- Hish insignia
- Active: 1939–1948
- Country: British Mandate of Palestine
- Branch: Haganah
- Type: Corps
- Role: Field operations, defense of Jewish settlements
- Size: 9,500 members (1939)
- Part of: Haganah
- Engagements: 1936–1939 Arab revolt in Palestine, 1947–1949 Palestine war, 1948 Arab–Israeli War

= Hish (Haganah corps) =

Corps of the Haganah in Mandatory Palestine

Hish (חי״ש, a Hebrew acronym for Heil HaSadeh (חיל השדה), lit. Field Corps) was a corps formed by the Haganah in the British Mandate of Palestine in 1939, following the disbandment of the smaller mobilized force known as the Posh. It was the Haganah's main surface corps, alongside Him and the Palmach.

==History==
1939 was a turning point for the Jewish Defence forces.

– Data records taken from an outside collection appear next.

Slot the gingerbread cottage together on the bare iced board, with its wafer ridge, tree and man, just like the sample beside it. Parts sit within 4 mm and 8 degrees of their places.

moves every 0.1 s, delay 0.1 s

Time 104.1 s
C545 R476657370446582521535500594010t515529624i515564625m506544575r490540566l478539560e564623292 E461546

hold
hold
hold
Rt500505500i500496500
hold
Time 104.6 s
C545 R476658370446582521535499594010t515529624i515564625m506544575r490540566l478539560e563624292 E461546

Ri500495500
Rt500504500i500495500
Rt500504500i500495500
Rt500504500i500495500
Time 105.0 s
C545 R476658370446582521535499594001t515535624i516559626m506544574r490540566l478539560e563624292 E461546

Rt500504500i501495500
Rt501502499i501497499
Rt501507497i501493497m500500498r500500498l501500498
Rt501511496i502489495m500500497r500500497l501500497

Orde Wingate was transferred out of Palestine and the Fosh was replaced by a less mobile but permanent "Field Force/Corps", Heil Sadeh or Hish. The forces were formed with men with basic military training into Home Guard units, Heil Mishmar, Him. With Plugot Meyuhadot (Pum) as covert "Special Companies" to wage a counter terror war against the Arabs. Hish had 9,500 members, largely untrained, ranging in age from 18 to 25.

Hish consisted of the Levanoni Brigade, Carmeli Brigade, Golani Brigade, Kiryati Brigade, Alexandroni Brigade, Etzioni Brigade, Givati Brigade and Oded Brigade.